Inferences from non-training data all giving the same result in OpenNMT-tf

spaces · September 13, 2018, 2:56pm

Hi all,

I’ve been experimenting with OpenNMT-tf with my own data, which are a series of numbers as source data and word sentences as the target. The corpus is about 20,000 lines long each, of generally uneven length.

When I run onmt-main infer --config config/opennmt-defaults.yml config/data/toy-ende.yml --features_file data/toy-ende/src-test.txt, using a src-test file of new inputs, it repeats the same output over and over as the results, which is a seemingly random sentence (one that is present in the target training data). What I was hoping for from the inference process was to generate predictions that were different from the training data, a mishmash of new sentences (of likely varying levels of sense).

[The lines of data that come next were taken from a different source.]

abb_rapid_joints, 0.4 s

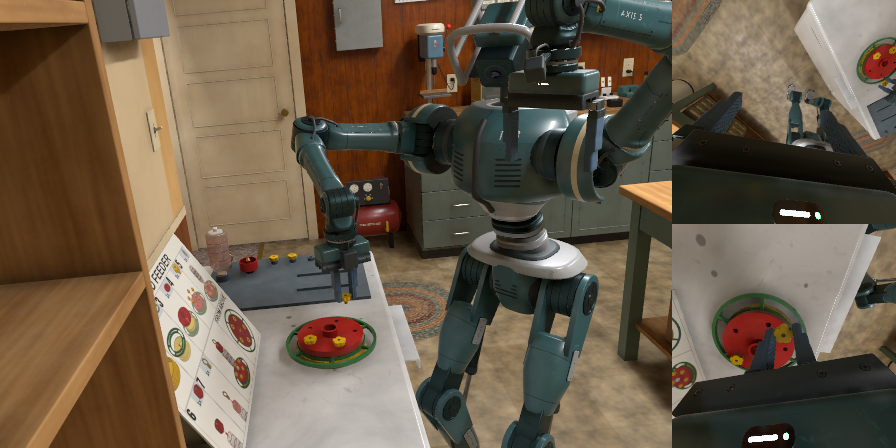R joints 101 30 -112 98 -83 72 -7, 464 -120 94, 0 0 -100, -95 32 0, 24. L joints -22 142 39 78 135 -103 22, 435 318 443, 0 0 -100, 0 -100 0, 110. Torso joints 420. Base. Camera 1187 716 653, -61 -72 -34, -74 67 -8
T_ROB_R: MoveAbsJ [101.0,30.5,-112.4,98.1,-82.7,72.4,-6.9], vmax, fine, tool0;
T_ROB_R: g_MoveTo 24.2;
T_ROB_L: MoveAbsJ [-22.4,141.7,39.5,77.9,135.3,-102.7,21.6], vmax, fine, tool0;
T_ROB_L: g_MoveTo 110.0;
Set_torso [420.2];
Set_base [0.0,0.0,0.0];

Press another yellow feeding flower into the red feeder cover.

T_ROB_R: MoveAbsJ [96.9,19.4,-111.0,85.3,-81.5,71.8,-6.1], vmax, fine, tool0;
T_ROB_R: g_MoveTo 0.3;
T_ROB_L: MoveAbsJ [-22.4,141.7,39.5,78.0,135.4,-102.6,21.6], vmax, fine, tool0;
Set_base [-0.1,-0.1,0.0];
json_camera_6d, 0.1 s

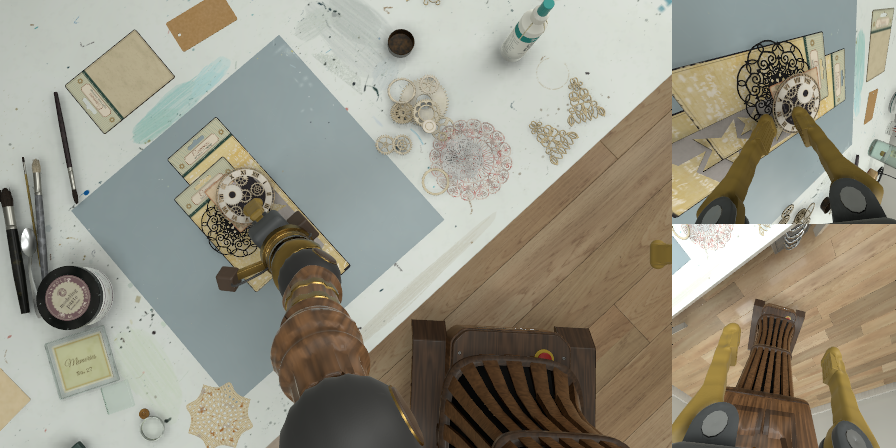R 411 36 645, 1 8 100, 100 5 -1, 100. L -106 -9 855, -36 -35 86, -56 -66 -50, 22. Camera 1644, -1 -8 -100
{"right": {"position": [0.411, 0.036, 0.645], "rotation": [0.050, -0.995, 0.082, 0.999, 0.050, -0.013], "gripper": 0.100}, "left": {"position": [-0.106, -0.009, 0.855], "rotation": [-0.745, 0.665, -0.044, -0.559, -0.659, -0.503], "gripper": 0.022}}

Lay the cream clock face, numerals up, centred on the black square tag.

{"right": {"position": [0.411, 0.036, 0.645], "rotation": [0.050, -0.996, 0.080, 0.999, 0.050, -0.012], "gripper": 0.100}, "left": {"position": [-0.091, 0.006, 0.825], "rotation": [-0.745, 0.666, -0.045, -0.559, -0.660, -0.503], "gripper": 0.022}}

I’m running the NMTBig model, with 200000 steps. The beam is 12, learning 1.0, decay rate 0.7, batch size 64, infer batch size 30.

Am I doing something wrong here which is resulting in these repeated results? And can anyone suggest what I can do to get my desired results?

guillaumekln · September 14, 2018, 8:08am

Hi,

It looks like you don’t have enough data to train the NMTBig model which, as the name suggests, is a large sequence to sequence model.

Maybe try to train NMTSmall and make sure to use train_and_eval to monitor how the evaluation loss evolves.

spaces · September 15, 2018, 7:08pm

Thanks for the suggestion! I did some experiments with a smallNMT (200000 steps) and it seems to have the same results as before, and this is when training it with train_and_eval.

I wonder if it’s my training data? My vocab file has some individual floats, as well as collections of 10-15 floats, all paired with what are fairly uniform sentences in my target data. Could this be the culprit?